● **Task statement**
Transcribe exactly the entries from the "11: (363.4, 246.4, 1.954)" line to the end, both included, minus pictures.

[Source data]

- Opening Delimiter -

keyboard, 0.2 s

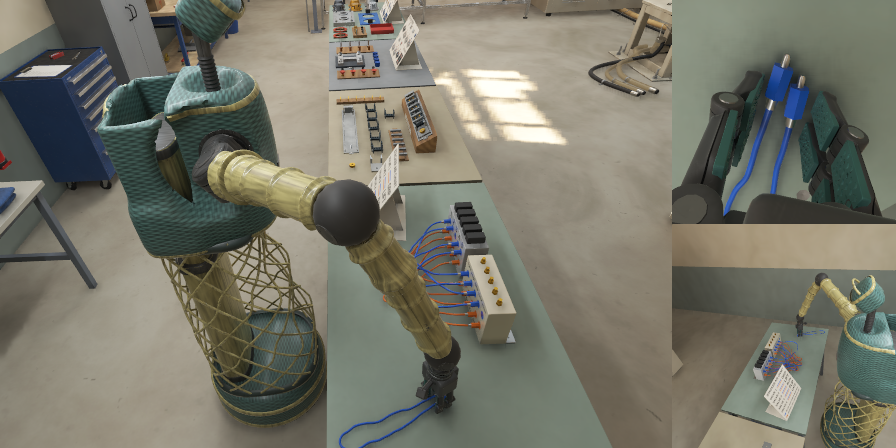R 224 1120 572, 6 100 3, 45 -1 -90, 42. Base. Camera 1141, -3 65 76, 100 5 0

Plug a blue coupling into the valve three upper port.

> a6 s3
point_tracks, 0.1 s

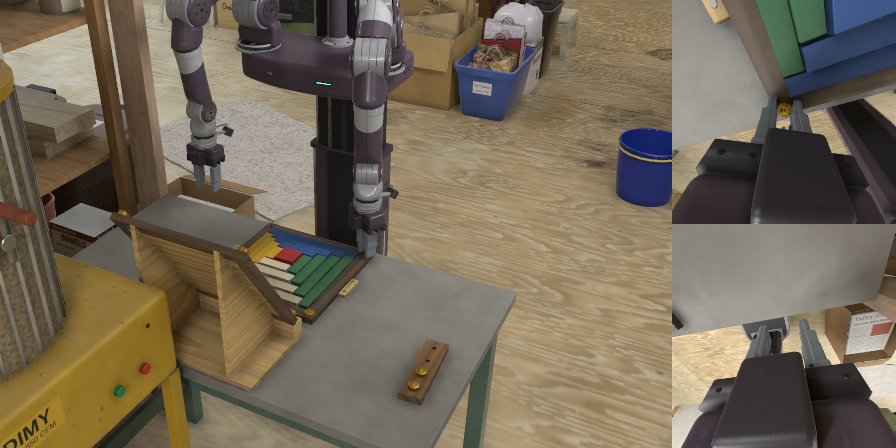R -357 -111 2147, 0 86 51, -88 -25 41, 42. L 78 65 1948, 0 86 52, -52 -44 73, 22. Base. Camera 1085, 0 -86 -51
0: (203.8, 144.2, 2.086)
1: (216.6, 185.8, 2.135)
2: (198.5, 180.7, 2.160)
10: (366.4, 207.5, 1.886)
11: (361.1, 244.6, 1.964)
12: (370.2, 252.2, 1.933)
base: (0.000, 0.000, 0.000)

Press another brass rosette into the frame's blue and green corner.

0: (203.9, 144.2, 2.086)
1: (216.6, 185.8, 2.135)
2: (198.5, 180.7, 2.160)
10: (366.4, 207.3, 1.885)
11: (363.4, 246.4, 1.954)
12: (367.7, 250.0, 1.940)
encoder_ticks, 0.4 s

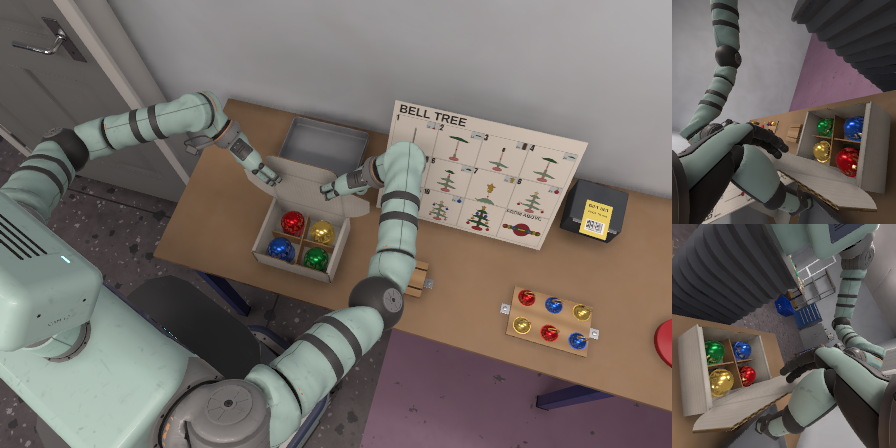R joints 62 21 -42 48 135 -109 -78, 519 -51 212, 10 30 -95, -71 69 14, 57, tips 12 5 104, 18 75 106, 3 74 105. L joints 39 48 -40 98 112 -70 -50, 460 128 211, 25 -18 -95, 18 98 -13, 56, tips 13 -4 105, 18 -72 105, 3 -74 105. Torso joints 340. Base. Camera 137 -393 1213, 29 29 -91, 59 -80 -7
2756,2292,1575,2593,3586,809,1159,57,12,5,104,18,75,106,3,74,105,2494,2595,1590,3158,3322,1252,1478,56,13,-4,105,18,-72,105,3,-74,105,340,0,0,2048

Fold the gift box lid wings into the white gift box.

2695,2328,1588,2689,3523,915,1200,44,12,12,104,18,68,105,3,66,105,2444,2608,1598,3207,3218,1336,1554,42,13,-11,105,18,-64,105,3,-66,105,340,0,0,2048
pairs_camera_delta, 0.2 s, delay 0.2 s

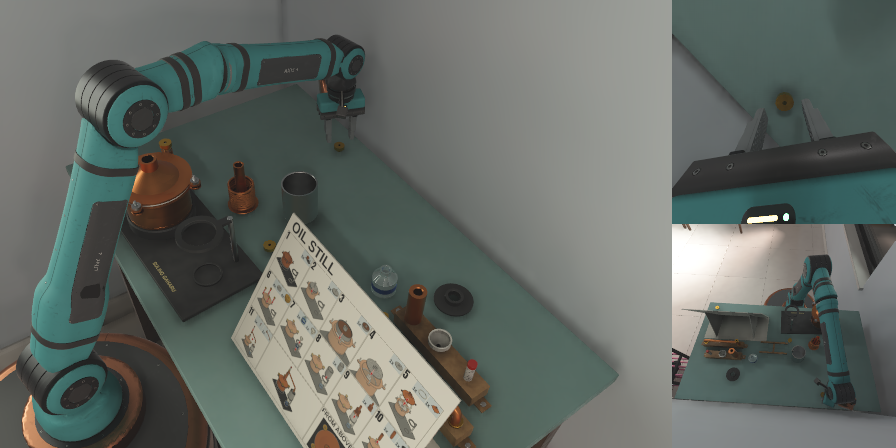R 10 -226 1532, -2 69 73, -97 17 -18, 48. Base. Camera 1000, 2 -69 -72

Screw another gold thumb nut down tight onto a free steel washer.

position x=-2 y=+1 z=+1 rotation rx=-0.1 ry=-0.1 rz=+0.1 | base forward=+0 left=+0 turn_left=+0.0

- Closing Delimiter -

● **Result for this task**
11: (363.4, 246.4, 1.954)
12: (367.7, 250.0, 1.940)
encoder_ticks, 0.4 s

R joints 62 21 -42 48 135 -109 -78, 519 -51 212, 10 30 -95, -71 69 14, 57, tips 12 5 104, 18 75 106, 3 74 105. L joints 39 48 -40 98 112 -70 -50, 460 128 211, 25 -18 -95, 18 98 -13, 56, tips 13 -4 105, 18 -72 105, 3 -74 105. Torso joints 340. Base. Camera 137 -393 1213, 29 29 -91, 59 -80 -7
2756,2292,1575,2593,3586,809,1159,57,12,5,104,18,75,106,3,74,105,2494,2595,1590,3158,3322,1252,1478,56,13,-4,105,18,-72,105,3,-74,105,340,0,0,2048

Fold the gift box lid wings into the white gift box.

2695,2328,1588,2689,3523,915,1200,44,12,12,104,18,68,105,3,66,105,2444,2608,1598,3207,3218,1336,1554,42,13,-11,105,18,-64,105,3,-66,105,340,0,0,2048
pairs_camera_delta, 0.2 s, delay 0.2 s

R 10 -226 1532, -2 69 73, -97 17 -18, 48. Base. Camera 1000, 2 -69 -72

Screw another gold thumb nut down tight onto a free steel washer.

position x=-2 y=+1 z=+1 rotation rx=-0.1 ry=-0.1 rz=+0.1 | base forward=+0 left=+0 turn_left=+0.0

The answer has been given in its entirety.